The interest rate for a Government student loan was and is a pittance – it's essentially set at the inflation rate, currently 1.3% which is hardly something to worry about. But the amount you can borrow is now very much higher and the salary scale at which you have to start paying back is very much lower. Once you start earning £10,000 a year after graduating, you have to start paying the loan back with repayments calculated at 9% of any income over the £10,000 threshold.

It's not surprising that students leave with so many debts. In England and Wales, the maximum amount of loan that you can borrow in 2002/03 is:

  • £3,905 for students living away from home
  • £4,815 for students in London and living away from home
  • £3,090 for students living at home

Out of that you may have to pay tuition fees of up to £1,100 a year. You're supposed to live on the rest.

Of course, what most students do is supplement their income by borrowing from the bank. There are all sorts of exciting offers for students at the moment – not least because if a bank can grab you as a customer in your late teens or early 20s, the evidence is that you're more likely to get divorced at some point than to ever change your bank. No wonder they like to offer plenty of freebies to entice you to open an account.

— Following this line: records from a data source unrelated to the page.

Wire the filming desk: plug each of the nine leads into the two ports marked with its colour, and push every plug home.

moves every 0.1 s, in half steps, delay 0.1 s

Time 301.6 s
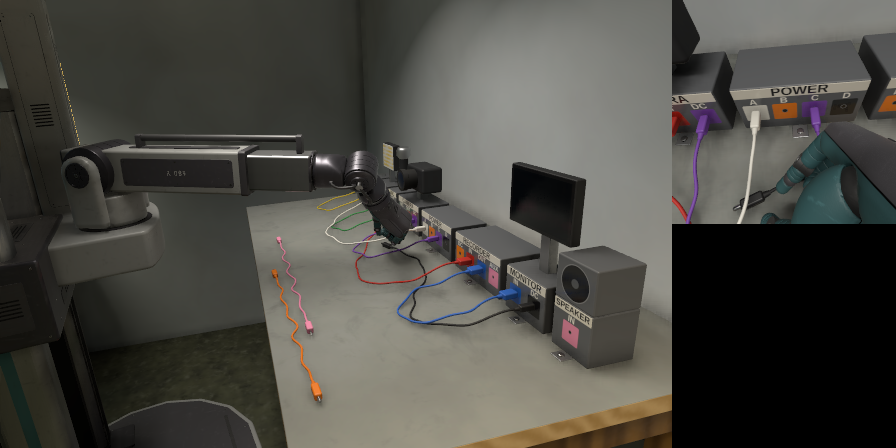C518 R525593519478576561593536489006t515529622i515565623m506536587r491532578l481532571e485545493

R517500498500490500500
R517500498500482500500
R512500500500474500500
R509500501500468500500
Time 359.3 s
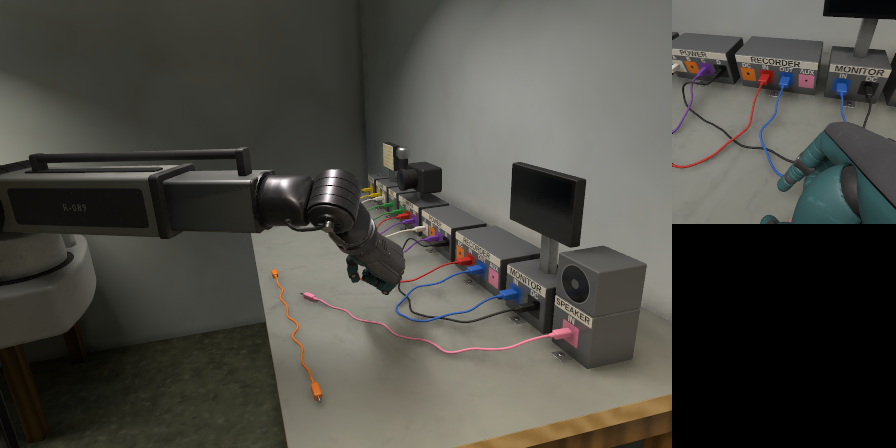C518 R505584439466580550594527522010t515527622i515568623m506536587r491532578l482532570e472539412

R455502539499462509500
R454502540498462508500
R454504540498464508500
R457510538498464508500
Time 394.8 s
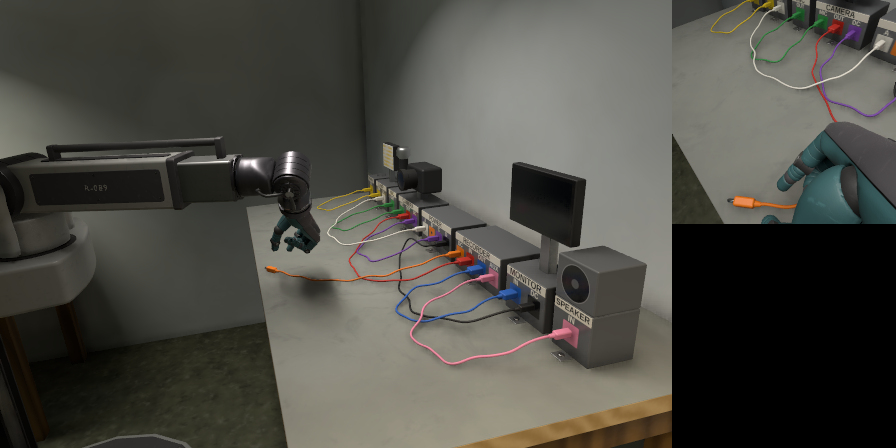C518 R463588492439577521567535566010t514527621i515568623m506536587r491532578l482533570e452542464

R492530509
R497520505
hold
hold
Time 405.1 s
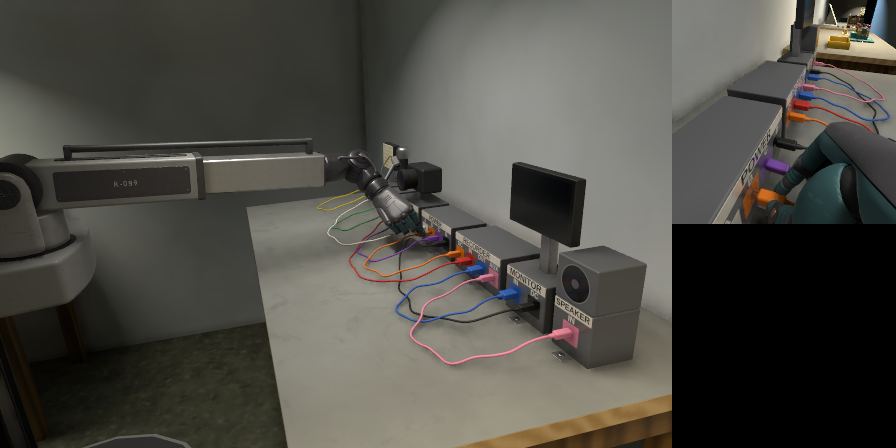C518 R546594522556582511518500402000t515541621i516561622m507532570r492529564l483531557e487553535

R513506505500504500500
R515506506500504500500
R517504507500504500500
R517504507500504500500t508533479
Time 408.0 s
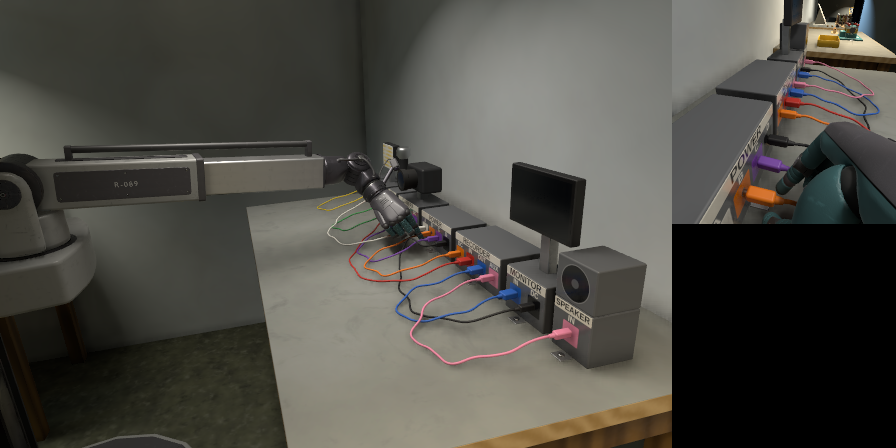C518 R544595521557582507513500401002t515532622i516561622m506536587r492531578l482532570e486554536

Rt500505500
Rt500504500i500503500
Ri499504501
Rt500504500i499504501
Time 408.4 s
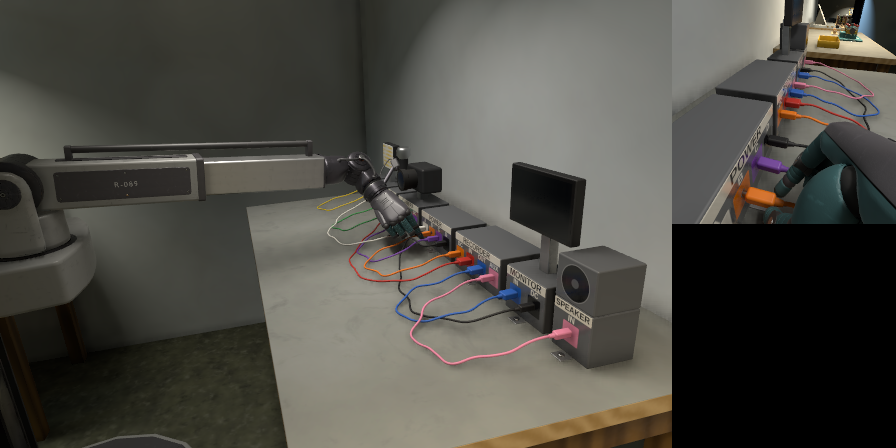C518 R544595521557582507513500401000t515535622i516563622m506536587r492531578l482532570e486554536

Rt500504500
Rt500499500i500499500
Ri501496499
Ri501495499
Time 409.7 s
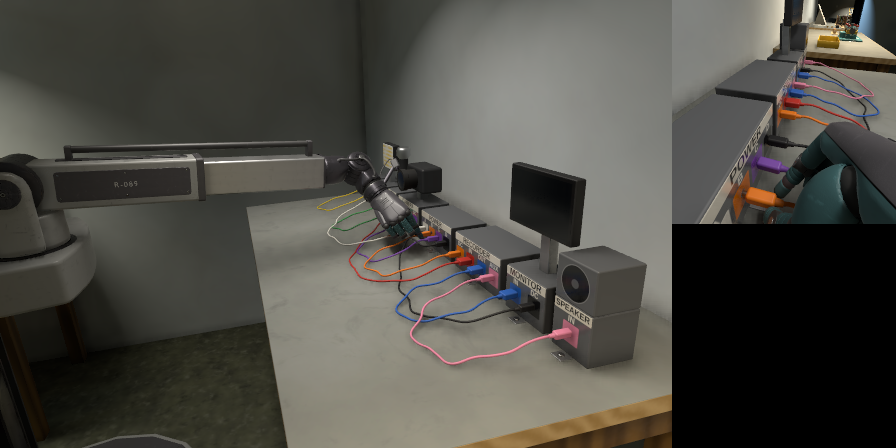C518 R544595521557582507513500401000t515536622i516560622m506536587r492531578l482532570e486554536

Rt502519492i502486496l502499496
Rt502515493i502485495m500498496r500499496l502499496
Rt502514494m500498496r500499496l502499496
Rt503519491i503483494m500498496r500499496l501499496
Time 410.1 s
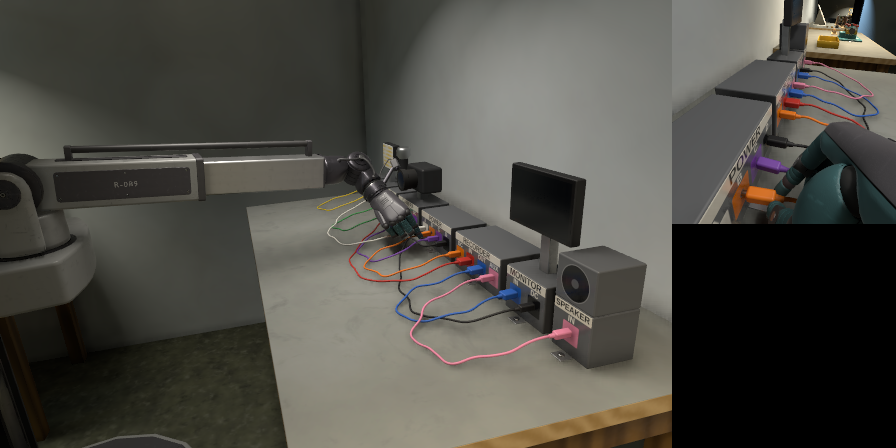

For example, NatWest is offering first year students the chance to open a student account and they'll hand over £40 in cash or what they call a Student Starter Kit which includes a toaster, a kettle and a radio alarm clock. They also get a £10 voucher to spend at Amazon if they open an account before next Friday not to mention an instant interest-free overdraft of £1,250 and a credit card. Sounds good, eh?

A further trap students can fall into is that they can also get special rate personal loans from banks which tend to have lower interest rates that you or I might have to pay. These often get converted into a graduate loan when they leave university with the proviso that they have to pay it back within a certain period of time. Some banks also offer a free overdraft facility for both students and graduates for a stated period of time but there's no doubt that the chickens come home to roost eventually.

The essential questions any students should ask themselves before opening a student account are:

  • How much overdraft facility will you really need?
  • What cash machines can you use and do they charge?
  • Can you bank online or over the telephone for convenience?
  • Do they offer a graduate package?

For the most part any freebies are irrelevant – if you're unlikely to switch banks in your first few years with a bank account, you want one that offers a good long-term deal, particularly when it comes to a graduate package. And a debit card should be more than enough. I don't want to sound like your mother – but save getting a credit card until you've had some practice with managing all this money. Remember, you've only borrowed it and that you'll have to pay it back at some point!